Thursday, March 3, 2022

Language Of Confusion: -Spire, Redux, Part I

It’s been around a decade since I first looked at this, so it’s been long enough that it’s almost like new.
The root linking all these together isn’t spire (which is completely separate) but spirit. It showed up in the mid thirteenth century, coming from the Anglo French spirit and Old French espirit, which just means spirit of course. It comes from the classical Latin spiritus, which meant spirit but could also mean breathing life into something. It’s related to the verb spirare, to breathe, which is thought to be from the Proto Indo European spies-, to blow.
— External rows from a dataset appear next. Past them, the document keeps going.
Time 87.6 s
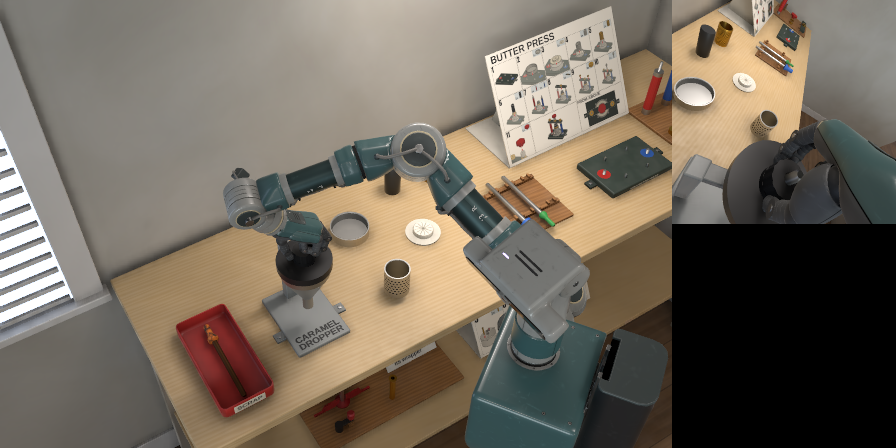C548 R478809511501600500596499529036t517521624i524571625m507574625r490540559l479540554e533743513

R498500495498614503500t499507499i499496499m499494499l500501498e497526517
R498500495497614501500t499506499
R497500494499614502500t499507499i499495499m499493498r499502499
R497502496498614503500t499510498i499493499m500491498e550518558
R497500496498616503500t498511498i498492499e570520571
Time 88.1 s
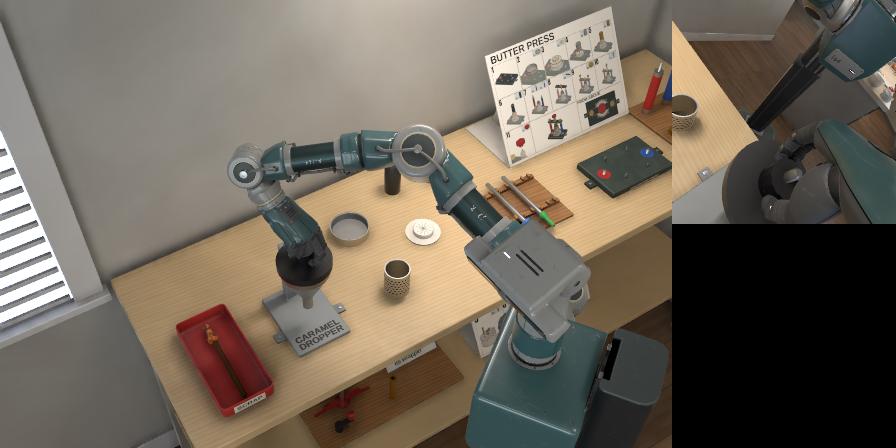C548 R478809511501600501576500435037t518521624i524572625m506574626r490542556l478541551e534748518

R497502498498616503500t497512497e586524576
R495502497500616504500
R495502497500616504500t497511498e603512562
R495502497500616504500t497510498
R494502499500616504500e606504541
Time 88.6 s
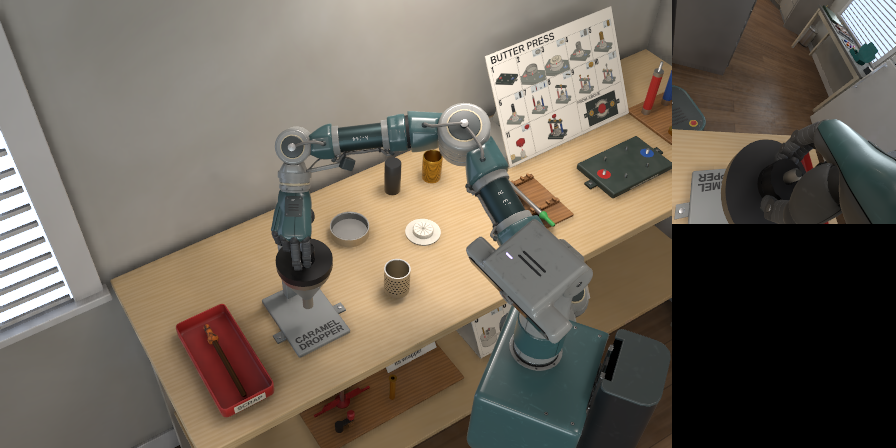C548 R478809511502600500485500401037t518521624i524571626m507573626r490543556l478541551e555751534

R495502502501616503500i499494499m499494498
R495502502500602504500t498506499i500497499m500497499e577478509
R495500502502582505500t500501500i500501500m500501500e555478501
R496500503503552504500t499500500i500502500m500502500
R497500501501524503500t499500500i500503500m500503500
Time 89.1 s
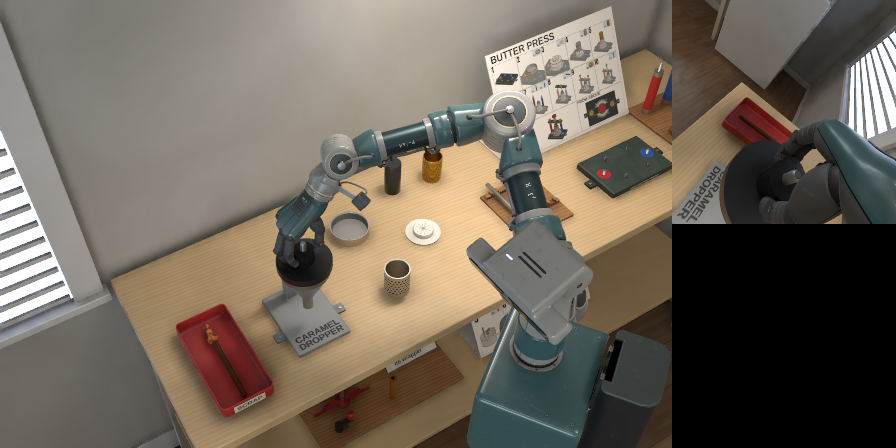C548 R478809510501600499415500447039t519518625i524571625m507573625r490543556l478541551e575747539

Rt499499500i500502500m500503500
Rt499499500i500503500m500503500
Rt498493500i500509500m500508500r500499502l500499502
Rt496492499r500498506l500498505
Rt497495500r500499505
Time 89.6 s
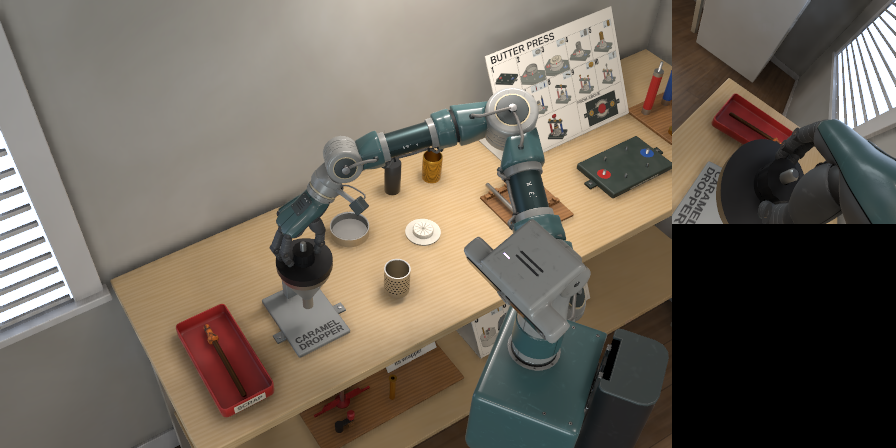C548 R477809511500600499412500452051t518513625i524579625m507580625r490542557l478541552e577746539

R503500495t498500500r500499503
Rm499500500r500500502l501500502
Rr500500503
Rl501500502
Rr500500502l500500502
Fun fact, the reason alcohol is referred to as spirits is because it was considered a “volatile substance” in alchemy, and while alchemy might be nonsense, alcohol = spirits stuck around.
Next, respire showed up in the late fourteenth century. It comes from the Old French respire and classical Latin respirare, to breathe again—as in, to breathe in and out, over and over. The re- means again, and with spirare, the word in every way just means to breathe again. And again and again and again.
Perspire is a late one, having showed up in the mid seventeenth century—it came from perspiration, though that one only showed up a few decades earlier []. They come from the French perspiration (bet you can’t guess what that means), from the verb perspirer (another total mystery, it means to perspire). Anyway, it’s from the classical Latin perspirare, which actually means “to breathe through”, a mix of the prefix per-, forward, and spirare. Perspire literally means to breathe forward, and then somehow started to mean moisture excreted through your pores, as in sweat, because why not?
Finally today, we’re looking at aspire. It showed up in the fifteenth century from the Old French aspirer, from the classical Latin aspirare, to aspire. Shocking. Anyway, it’s a mix of the prefix ad-, to, and of course spirare, to breathe. Aspire is to breath to. Sure, whatever.
Next week, the thrilling conclusion!
Online Etymology Dictionary
Google Translate
University of Texas at Austin Linguistic Research Center
University of Texas at San Antonio’s page on Proto Indo European language
Tony Jebson’s page on the Origins of Old English
Old English-English Dictionary
Fordham University


  1. To breathe - well, in Genesis, God breathed life and our spirit into us, so that does make sense.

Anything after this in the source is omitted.